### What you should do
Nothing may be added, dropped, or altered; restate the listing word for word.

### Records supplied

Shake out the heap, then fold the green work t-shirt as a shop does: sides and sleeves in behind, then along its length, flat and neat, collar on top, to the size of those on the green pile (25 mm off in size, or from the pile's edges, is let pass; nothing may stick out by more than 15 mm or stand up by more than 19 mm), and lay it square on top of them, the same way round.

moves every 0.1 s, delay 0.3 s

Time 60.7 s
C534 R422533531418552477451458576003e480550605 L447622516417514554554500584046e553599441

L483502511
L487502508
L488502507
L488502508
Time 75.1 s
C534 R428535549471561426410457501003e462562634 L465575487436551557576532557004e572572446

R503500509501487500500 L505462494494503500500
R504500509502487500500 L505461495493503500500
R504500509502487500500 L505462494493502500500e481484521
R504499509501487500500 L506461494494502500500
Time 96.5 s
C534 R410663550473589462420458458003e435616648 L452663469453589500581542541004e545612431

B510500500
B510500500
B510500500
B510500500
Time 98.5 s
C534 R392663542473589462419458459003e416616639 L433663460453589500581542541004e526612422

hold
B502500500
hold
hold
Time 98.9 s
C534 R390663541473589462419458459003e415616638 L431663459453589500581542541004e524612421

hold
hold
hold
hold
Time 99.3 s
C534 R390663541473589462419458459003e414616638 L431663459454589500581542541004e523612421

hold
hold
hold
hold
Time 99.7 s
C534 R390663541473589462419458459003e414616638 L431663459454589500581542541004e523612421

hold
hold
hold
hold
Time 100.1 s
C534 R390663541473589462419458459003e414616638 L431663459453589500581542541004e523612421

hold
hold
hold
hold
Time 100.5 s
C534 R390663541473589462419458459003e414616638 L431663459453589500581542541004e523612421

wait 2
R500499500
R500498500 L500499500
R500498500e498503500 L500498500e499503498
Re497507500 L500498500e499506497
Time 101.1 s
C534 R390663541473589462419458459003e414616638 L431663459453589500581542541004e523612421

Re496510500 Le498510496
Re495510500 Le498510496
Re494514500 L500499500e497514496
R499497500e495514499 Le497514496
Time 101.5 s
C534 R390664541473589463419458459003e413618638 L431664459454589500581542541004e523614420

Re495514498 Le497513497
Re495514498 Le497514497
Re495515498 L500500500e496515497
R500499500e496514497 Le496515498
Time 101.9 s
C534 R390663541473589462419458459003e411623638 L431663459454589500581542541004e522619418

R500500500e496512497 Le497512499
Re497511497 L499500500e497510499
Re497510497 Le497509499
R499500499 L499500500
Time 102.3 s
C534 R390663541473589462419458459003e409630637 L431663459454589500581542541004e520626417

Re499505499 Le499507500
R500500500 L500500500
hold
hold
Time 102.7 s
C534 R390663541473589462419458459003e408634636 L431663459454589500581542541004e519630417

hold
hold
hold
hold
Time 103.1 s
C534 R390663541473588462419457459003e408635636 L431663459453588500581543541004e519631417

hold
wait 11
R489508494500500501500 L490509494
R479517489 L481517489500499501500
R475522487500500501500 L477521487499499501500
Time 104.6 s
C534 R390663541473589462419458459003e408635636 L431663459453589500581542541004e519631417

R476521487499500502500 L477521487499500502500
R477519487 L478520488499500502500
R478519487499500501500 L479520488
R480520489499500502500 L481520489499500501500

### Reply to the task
Shake out the heap, then fold the green work t-shirt as a shop does: sides and sleeves in behind, then along its length, flat and neat, collar on top, to the size of those on the green pile (25 mm off in size, or from the pile's edges, is let pass; nothing may stick out by more than 15 mm or stand up by more than 19 mm), and lay it square on top of them, the same way round.

moves every 0.1 s, delay 0.3 s

Time 60.7 s
C534 R422533531418552477451458576003e480550605 L447622516417514554554500584046e553599441

L483502511
L487502508
L488502507
L488502508
Time 75.1 s
C534 R428535549471561426410457501003e462562634 L465575487436551557576532557004e572572446

R503500509501487500500 L505462494494503500500
R504500509502487500500 L505461495493503500500
R504500509502487500500 L505462494493502500500e481484521
R504499509501487500500 L506461494494502500500
Time 96.5 s
C534 R410663550473589462420458458003e435616648 L452663469453589500581542541004e545612431

B510500500
B510500500
B510500500
B510500500
Time 98.5 s
C534 R392663542473589462419458459003e416616639 L433663460453589500581542541004e526612422

hold
B502500500
hold
hold
Time 98.9 s
C534 R390663541473589462419458459003e415616638 L431663459453589500581542541004e524612421

hold
hold
hold
hold
Time 99.3 s
C534 R390663541473589462419458459003e414616638 L431663459454589500581542541004e523612421

hold
hold
hold
hold
Time 99.7 s
C534 R390663541473589462419458459003e414616638 L431663459454589500581542541004e523612421

hold
hold
hold
hold
Time 100.1 s
C534 R390663541473589462419458459003e414616638 L431663459453589500581542541004e523612421

hold
hold
hold
hold
Time 100.5 s
C534 R390663541473589462419458459003e414616638 L431663459453589500581542541004e523612421

wait 2
R500499500
R500498500 L500499500
R500498500e498503500 L500498500e499503498
Re497507500 L500498500e499506497
Time 101.1 s
C534 R390663541473589462419458459003e414616638 L431663459453589500581542541004e523612421

Re496510500 Le498510496
Re495510500 Le498510496
Re494514500 L500499500e497514496
R499497500e495514499 Le497514496
Time 101.5 s
C534 R390664541473589463419458459003e413618638 L431664459454589500581542541004e523614420

Re495514498 Le497513497
Re495514498 Le497514497
Re495515498 L500500500e496515497
R500499500e496514497 Le496515498
Time 101.9 s
C534 R390663541473589462419458459003e411623638 L431663459454589500581542541004e522619418

R500500500e496512497 Le497512499
Re497511497 L499500500e497510499
Re497510497 Le497509499
R499500499 L499500500
Time 102.3 s
C534 R390663541473589462419458459003e409630637 L431663459454589500581542541004e520626417

Re499505499 Le499507500
R500500500 L500500500
hold
hold
Time 102.7 s
C534 R390663541473589462419458459003e408634636 L431663459454589500581542541004e519630417

hold
hold
hold
hold
Time 103.1 s
C534 R390663541473588462419457459003e408635636 L431663459453588500581543541004e519631417

hold
wait 11
R489508494500500501500 L490509494
R479517489 L481517489500499501500
R475522487500500501500 L477521487499499501500
Time 104.6 s
C534 R390663541473589462419458459003e408635636 L431663459453589500581542541004e519631417

R476521487499500502500 L477521487499500502500
R477519487 L478520488499500502500
R478519487499500501500 L479520488
R480520489499500502500 L481520489499500501500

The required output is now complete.